First, locate what you have already installed:

dpkg --get-selections | grep cuda | egrep 'install$'

The command above can return nothing or some packages:

...
cuda-cufft-dev-7-5			install
cuda-curand-7-5				install
cuda-curand-dev-7-5			install
cuda-cusolver-7-5			install
cuda-cusolver-dev-7-5			install
cuda-cusparse-7-5			install
cuda-cusparse-dev-7-5			install
cuda-driver-dev-7-5			install
cuda-license-7-5			install
...

And for each found element run:

sudo dpkg --remove <package-name>
# Example:
sudo dpkg --remove cuda-curand-7-5

If you want to read more about the initial checks and preparations which we have made, you can check a documentation on Nvidia's website here.

Install CUDA

Disable Nouveau driver

First, check if your system uses it. Run:

lsmod | grep nouveau

And if it prints anything that it means that you have to disable the driver. To do it, create /etc/modprobe.d/blacklist-nouveau.conf file and add the following lines to the file:

blacklist nouveau
options nouveau modeset=0

When it's done and saved, recreate kernel initramfs:

sudo update-initramfs -u

Check device nodes

Check that the device files /dev/nvidia* exist and have the correct (0666) file permissions.
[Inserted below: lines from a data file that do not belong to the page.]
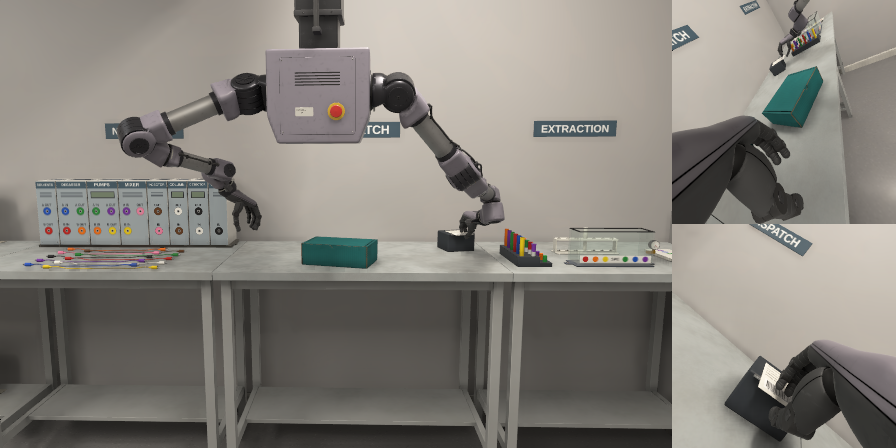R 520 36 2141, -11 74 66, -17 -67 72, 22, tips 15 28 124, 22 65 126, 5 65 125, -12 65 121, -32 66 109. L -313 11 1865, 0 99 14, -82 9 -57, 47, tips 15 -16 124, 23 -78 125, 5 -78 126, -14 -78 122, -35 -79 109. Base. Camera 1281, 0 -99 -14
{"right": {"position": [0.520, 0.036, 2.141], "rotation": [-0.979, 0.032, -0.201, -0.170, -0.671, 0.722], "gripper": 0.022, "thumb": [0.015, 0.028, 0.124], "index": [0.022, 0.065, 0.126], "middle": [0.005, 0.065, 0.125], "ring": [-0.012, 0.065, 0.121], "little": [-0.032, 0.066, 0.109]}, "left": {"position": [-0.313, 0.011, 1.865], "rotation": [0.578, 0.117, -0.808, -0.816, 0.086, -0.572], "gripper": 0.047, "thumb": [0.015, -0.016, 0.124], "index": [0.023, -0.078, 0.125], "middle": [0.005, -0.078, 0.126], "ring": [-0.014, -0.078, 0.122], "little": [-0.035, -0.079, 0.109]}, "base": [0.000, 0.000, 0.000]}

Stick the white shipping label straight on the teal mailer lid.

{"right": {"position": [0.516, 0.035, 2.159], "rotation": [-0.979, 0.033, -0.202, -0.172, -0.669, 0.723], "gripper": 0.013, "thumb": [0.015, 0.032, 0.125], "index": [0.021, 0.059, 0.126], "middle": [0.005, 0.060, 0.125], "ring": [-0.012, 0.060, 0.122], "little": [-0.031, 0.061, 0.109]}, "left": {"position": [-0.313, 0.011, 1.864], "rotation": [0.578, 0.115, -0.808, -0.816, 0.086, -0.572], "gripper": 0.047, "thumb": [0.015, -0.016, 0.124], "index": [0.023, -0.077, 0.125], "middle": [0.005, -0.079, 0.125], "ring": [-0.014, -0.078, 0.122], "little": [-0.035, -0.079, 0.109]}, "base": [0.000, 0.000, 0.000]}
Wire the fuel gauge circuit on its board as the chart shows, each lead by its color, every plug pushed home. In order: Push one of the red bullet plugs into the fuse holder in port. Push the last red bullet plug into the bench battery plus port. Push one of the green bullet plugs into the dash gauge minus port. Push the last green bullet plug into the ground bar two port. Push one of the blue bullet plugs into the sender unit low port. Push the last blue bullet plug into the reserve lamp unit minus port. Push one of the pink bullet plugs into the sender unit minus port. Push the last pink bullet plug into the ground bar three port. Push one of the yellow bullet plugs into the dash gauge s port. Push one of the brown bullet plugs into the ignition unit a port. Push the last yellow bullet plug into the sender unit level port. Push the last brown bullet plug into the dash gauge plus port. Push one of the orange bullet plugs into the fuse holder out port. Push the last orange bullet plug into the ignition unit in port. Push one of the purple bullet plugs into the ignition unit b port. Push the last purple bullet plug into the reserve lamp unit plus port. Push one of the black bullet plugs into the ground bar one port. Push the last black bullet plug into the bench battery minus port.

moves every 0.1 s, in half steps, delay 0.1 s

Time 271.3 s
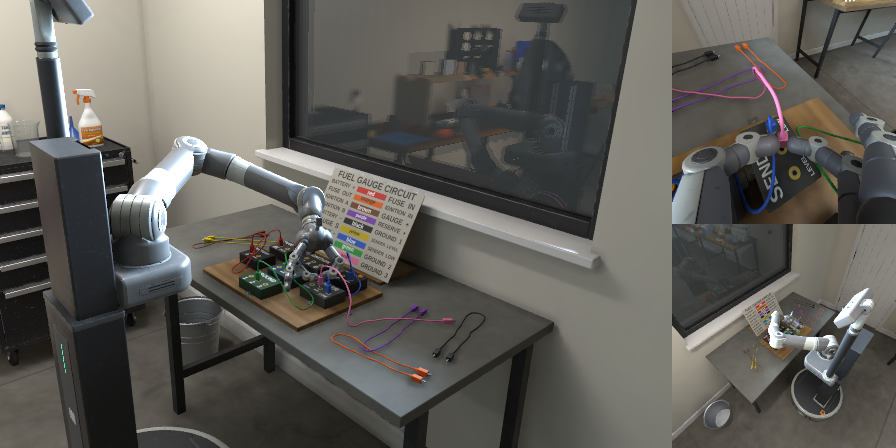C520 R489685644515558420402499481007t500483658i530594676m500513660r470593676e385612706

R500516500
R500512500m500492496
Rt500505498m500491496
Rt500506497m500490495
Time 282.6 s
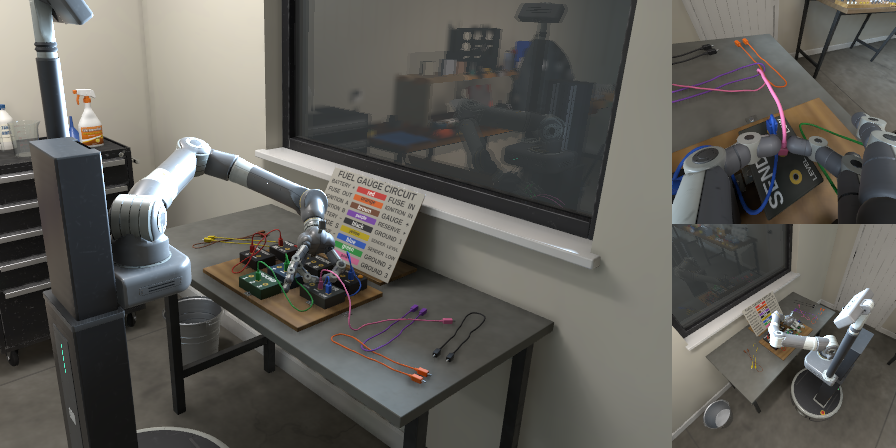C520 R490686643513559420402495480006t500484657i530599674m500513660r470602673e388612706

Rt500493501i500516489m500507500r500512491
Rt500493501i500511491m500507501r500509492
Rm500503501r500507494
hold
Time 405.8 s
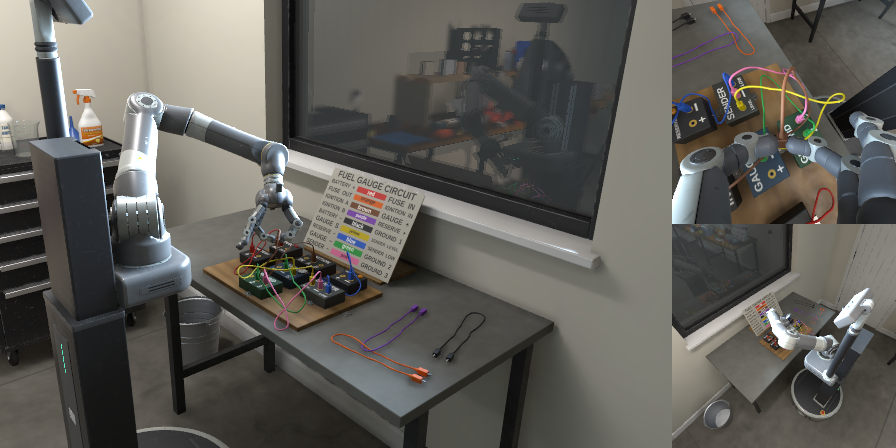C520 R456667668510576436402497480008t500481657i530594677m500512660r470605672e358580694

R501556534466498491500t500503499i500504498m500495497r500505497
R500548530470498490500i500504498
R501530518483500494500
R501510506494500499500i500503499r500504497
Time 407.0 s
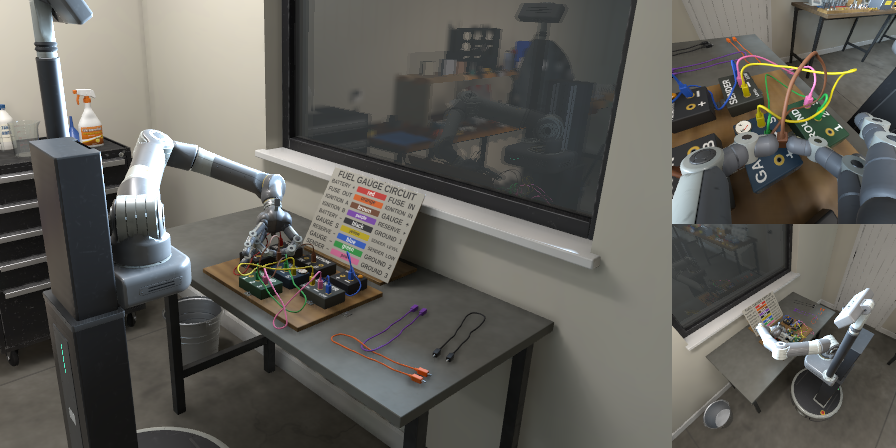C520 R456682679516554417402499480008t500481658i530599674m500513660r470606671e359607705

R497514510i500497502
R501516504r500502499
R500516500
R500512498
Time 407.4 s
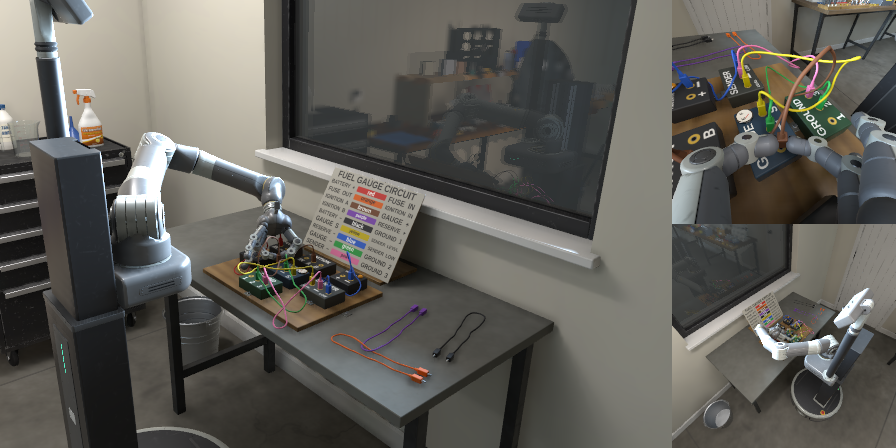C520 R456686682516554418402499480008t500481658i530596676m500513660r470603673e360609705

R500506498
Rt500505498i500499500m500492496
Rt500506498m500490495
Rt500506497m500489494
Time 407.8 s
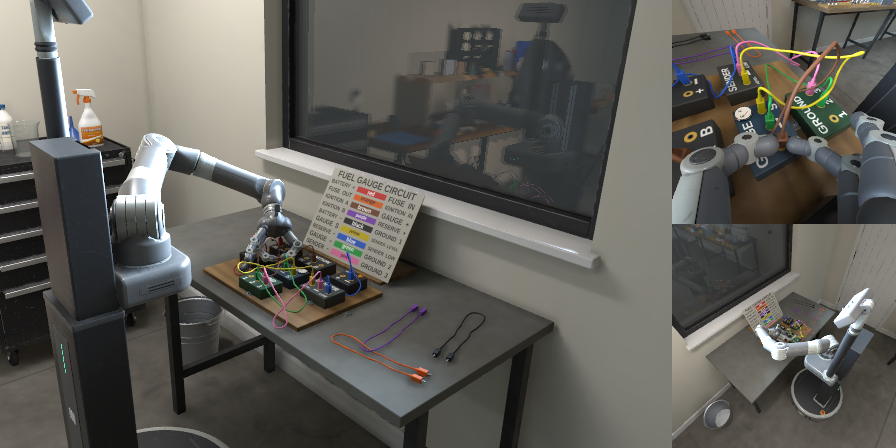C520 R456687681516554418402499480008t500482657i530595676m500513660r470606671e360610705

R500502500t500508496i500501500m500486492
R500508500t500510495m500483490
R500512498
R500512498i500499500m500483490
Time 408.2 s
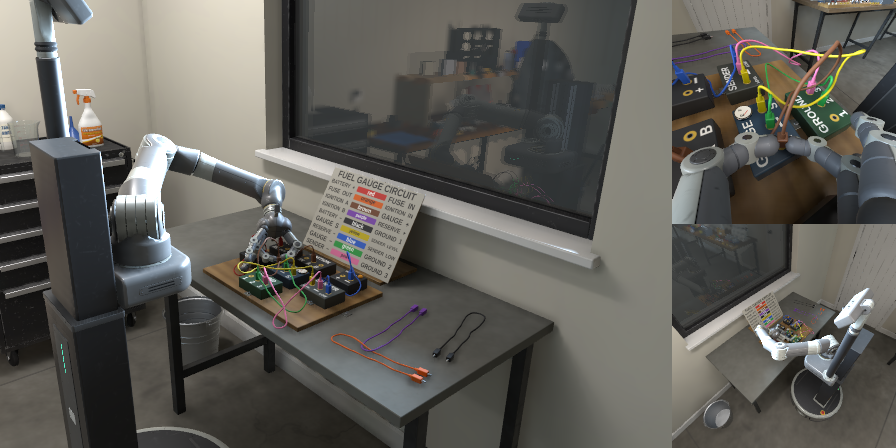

If not, use the following script to fix it:

#!/bin/bash

/sbin/modprobe nvidia

if [ "$?" -eq 0 ]; then
  # Count the number of NVIDIA controllers found.
  NVDEVS=`lspci | grep -i NVIDIA`
  N3D=`echo "$NVDEVS" | grep "3D controller" | wc -l`
  NVGA=`echo "$NVDEVS" | grep "VGA compatible controller" | wc -l`

  N=`expr $N3D + $NVGA - 1`
  for i in `seq 0 $N`; do
    mknod -m 666 /dev/nvidia$i c 195 $i
  done

  mknod -m 666 /dev/nvidiactl c 195 255

else
  exit 1
fi

/sbin/modprobe nvidia-uvm

if [ "$?" -eq 0 ]; then
  # Find out the major device number used by the nvidia-uvm driver
  D=`grep nvidia-uvm /proc/devices | awk '{print $1}'`

  mknod -m 666 /dev/nvidia-uvm c $D 0
else
  exit 1
fi

And verify again, if the files are present:

ls -l /dev/nvidia*

You should see something like this:

crw-rw-rw- 1 root root 195,   0 kwi 14 00:29 /dev/nvidia0
crw-rw-rw- 1 root root 195, 255 kwi 14 00:29 /dev/nvidiactl
crw-rw-rw- 1 root root 195, 254 kwi 14 00:29 /dev/nvidia-modeset
crw-rw-rw- 1 root root 241,   0 kwi 14 00:29 /dev/nvidia-uvm

Again, if you are looking for more information, the relevant part is available on Nvidia's page here.

Install CUDA package

To download CUDA, go to developer.nvidia.com/cuda-90-download-archive and get the runfile installer.

I have installed version 9.0, but if you wish to install another one, you can download it from here.

Now, when the runfile is already downloaded, execute:

cd ~/Downloads
sudo sh cuda_9.0.176_384.81_linux.run

Note that your exact name of the runfile can be slightly different.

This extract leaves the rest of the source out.